Saturday 11 November 2017

The past 7 months' constant anxiety & sadness

So since the summer, my mom's health has gone downhill incredibly; as she was so sick from the chemo, her body wasn't able to handle anymore, so she had to stop chemo all together (even though her doc was thinking about preparing different types).
So what happens when you stop taking chemo? Cancer metastizes! All over the fucking place. In her brain, mostly.

It didn't metastesize right away. For awhile, in the summer, she was doing really well, and she was even moved out of the hospital at one point and to a rehab center for physical therapy (she had to re-learn to walk after being bed-ridden for so long and being in a coma, etc). But then the cancer returned, and she had to go back to the hospital.

And then it spread. In her brain. They gave her radiation (as they couldn't give her any more chemo anymore), but it could only prolong her life a little; make her more comfortable. It can't stop the inevitable.

Since all of this (points to last post written in April), her decline has been pretty rapid. She still has her moments where she says things that are so "mom". But between all the morphine and the multiple tumours pressing down on her brain, it's kind of obvious that she's going to be acting quite differently.

Sometimes she has a hard time telling me and my sister apart (but she ALWAYS knows who we are), and she constantly forgets things. Like, absolutely no short-term memory at all. Again, to be expected.

Sometimes she says absolutely absurd things. The grammar's all there, but the nouns she'll throw in there are very strange. The best thing I can describe to is that it sounds like someone talking in their sleep. That non-nonsensical absurdity that still meets all grammar standards perfectly. The brain is weird like that.

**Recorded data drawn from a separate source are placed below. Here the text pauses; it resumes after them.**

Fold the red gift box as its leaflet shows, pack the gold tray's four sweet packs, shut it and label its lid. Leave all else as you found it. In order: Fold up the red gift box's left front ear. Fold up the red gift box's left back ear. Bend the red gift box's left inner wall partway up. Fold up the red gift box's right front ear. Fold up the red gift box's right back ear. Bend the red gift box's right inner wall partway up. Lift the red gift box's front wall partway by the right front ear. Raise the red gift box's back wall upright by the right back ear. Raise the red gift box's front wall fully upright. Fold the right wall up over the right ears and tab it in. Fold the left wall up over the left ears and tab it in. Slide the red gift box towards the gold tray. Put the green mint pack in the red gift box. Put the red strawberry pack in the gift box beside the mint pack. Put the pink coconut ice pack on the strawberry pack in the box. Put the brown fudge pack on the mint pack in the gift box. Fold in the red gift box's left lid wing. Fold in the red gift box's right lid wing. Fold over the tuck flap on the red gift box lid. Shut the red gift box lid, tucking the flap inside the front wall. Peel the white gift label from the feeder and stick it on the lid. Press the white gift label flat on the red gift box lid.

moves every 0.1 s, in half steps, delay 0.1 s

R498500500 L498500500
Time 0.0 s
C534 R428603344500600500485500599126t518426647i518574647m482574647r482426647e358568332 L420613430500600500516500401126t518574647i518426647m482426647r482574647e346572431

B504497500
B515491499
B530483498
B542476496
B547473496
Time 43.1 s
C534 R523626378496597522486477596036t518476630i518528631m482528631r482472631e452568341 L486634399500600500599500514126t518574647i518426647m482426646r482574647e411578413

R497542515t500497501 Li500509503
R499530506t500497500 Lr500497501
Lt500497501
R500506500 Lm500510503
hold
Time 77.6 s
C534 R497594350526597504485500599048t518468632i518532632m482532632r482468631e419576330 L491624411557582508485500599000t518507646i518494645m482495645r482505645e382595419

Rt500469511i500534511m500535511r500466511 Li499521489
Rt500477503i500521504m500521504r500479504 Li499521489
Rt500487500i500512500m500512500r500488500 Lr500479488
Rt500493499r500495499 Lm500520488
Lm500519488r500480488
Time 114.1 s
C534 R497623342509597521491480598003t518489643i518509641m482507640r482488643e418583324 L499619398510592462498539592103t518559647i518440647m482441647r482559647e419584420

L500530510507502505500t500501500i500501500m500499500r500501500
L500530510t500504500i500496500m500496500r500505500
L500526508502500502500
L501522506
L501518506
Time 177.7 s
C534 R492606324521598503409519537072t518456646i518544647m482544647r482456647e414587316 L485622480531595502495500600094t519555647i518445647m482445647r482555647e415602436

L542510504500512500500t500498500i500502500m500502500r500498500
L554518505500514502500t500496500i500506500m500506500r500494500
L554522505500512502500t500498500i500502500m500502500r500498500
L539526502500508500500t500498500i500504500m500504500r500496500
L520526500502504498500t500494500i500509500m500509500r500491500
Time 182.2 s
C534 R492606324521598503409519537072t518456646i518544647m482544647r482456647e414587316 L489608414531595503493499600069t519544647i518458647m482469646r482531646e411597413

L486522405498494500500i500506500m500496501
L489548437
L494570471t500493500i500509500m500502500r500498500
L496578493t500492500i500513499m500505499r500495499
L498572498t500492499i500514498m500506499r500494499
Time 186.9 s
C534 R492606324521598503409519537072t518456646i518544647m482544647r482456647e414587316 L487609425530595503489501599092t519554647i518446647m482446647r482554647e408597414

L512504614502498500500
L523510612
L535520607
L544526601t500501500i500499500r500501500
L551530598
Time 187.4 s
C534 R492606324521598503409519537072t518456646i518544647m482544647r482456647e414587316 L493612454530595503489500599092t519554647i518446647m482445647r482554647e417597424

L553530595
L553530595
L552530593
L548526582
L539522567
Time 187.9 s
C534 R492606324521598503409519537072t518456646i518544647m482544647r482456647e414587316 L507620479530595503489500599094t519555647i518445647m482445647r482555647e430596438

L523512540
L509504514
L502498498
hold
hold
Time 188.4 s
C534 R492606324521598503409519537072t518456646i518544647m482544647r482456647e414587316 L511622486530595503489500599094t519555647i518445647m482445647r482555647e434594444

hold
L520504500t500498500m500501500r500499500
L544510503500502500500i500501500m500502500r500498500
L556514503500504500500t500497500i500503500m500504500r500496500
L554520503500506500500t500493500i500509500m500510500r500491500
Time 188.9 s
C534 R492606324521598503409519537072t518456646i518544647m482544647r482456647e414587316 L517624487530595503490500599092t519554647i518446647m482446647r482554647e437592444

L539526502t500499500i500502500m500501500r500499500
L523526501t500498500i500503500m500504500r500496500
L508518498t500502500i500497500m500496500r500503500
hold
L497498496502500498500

She's always so happy to see me and my sister, and she definitely has these lucid moments where we have conversations like we always used to have, and I can still make her laugh. A lot. :) Those moments are amazing, to put it mildly. But also, those moments are getting further and further apart.
She is spending more and more of her time sleeping.

And of course, she's a whole province away. I have to take a 10-hour train ride every weekend (4-5 hours there, and then 4-5 hours back) to see her for a couple of days. To say the travel has been completely wearing me down is a huge understatement. I've changed it so that my visits are every second weekend instead, although that fills me with a huge amount of guilt I can't put into words. Nonetheless, the weekly weekend visits are just so hard on me.

It's also so hard to judge how much time she has left. The doctors had originally given her 2 months, and that was...well, about 2 months ago. I've heard of people being given a 2-month life expectancy die less than a week later. But I've also heard of people being given a 2-month life expectancy who end up living a lot longer 2 months. So who knows.  I think I've decided on continuing with bi-weekly visits, but am always ready to hop on the next train to Montreal should I get an emergency call.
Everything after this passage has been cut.